On defence, Brent Johnson, Ricky Foley and Aaron Hunt were chasing quarterbacks on the d-line, with Jason Arakgi, Korey Banks, Barron Miles, Dante Marsh and Ryan Phillips in the backfield.

Paul McCallum (along with a young Sean Whyte) covered the kicking game. Working on the practice roster that year, splitting time with his junior team, was running back Andrew Harris. The Lions middled in 2009 but looking back on the roster, there was greatness on the horizon for the team.

The Lions weren’t the only team that middled that year. The 15-3 Montreal Alouettes set the standard in 2009, with the rest of the league duking it out to be the second fiddle, hoping for an upset. The Ticats waited for the Lions in Hamilton with a 9-9 record. The West was something of a logjam, with Saskatchewan and Calgary sitting at 10-7 and Edmonton in third at 9-9.

Taking down Montreal would be a gargantuan task, but David has had his moments against Goliath in the CFL playoffs. What also added fuel to the Lions fire was that the crossover was no longer an impossible feat. Edmonton travelled to Winnipeg in 2008 and became the first crossover team to win a playoff game.

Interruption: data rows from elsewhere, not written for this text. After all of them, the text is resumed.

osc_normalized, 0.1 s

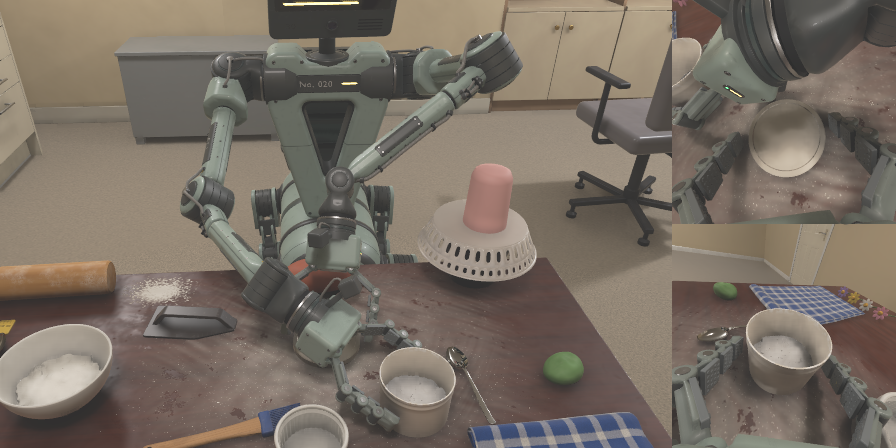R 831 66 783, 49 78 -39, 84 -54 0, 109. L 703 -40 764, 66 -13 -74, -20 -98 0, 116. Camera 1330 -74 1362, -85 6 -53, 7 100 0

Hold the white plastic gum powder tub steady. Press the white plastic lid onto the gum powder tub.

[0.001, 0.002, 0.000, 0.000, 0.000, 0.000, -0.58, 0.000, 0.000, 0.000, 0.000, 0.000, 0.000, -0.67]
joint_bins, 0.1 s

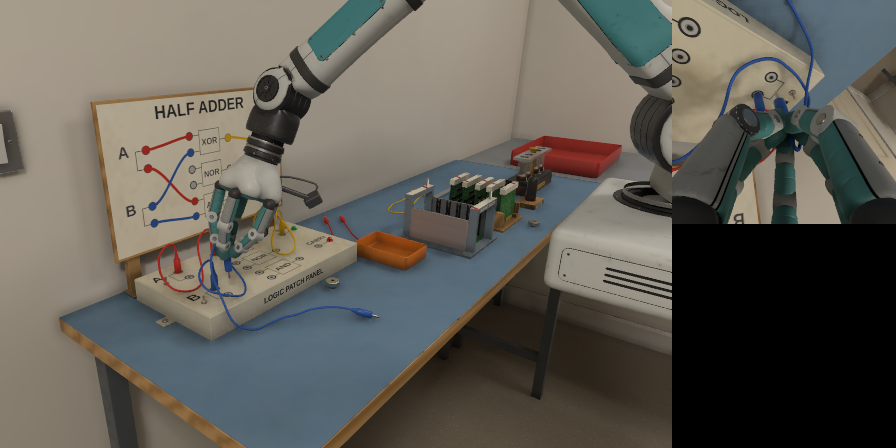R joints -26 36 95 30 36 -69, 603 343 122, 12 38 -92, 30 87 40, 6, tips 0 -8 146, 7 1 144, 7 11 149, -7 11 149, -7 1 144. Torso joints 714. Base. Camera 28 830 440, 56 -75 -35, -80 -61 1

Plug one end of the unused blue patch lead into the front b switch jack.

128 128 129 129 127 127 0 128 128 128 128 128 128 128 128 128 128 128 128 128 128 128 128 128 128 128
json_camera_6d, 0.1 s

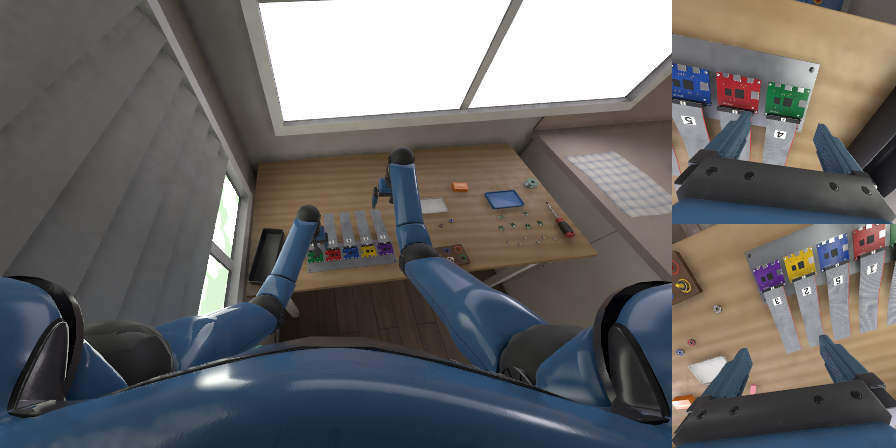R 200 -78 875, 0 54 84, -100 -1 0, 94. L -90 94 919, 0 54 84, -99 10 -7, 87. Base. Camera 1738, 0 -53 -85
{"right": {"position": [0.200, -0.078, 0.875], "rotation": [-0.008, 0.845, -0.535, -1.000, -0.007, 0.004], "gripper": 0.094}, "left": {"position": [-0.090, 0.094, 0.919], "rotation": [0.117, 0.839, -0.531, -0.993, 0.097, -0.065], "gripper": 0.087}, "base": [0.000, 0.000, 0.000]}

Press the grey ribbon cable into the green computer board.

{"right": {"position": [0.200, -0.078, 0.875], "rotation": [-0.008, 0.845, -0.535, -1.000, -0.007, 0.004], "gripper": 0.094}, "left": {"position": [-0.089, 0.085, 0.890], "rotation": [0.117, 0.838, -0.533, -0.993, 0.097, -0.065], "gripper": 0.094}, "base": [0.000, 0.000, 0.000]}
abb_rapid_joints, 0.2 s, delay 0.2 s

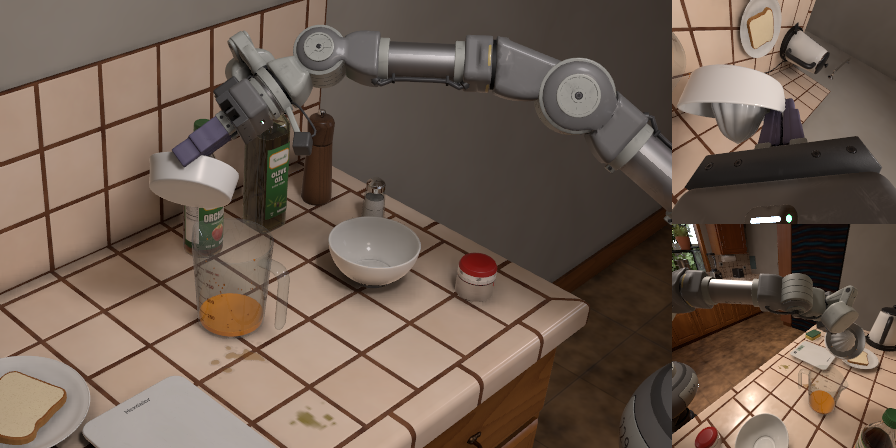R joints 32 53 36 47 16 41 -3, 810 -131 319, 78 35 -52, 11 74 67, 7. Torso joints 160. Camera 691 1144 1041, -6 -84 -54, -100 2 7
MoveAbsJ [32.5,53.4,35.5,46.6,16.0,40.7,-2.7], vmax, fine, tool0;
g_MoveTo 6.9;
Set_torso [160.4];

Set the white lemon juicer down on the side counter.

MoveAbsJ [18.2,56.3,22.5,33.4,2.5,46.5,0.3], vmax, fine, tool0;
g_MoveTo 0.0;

Led by Printers at QB, the Lions survived an OT battle in Hamilton to get their own crossover win, but met the same fate that the ’08 Edmonton team did and couldn’t get past Montreal. In the 11 years since that game, the crossover has become something of a rite of passage for West Division teams. A West team has gone east for the playoffs the last four years and six times in the last 11. The wins — in the Eastern Semi-Final at least — are becoming more common but the crossover remains a tricky path, even in recent years of West dominance when it’s suggested that the crossover could be the easier route to the Grey Cup game.

Stretching from 1997 to last year’s East Final, the crossover has proven to never be easy. Five crossover games (2003, 2009, 2012, 2014 and 2019) have been absolute blowout wins for the East team. The Lions have been the victim in three of those games, with Edmonton claiming the other two losses, with the East managing to defend its turf from rivals with Grey Cup ambitions.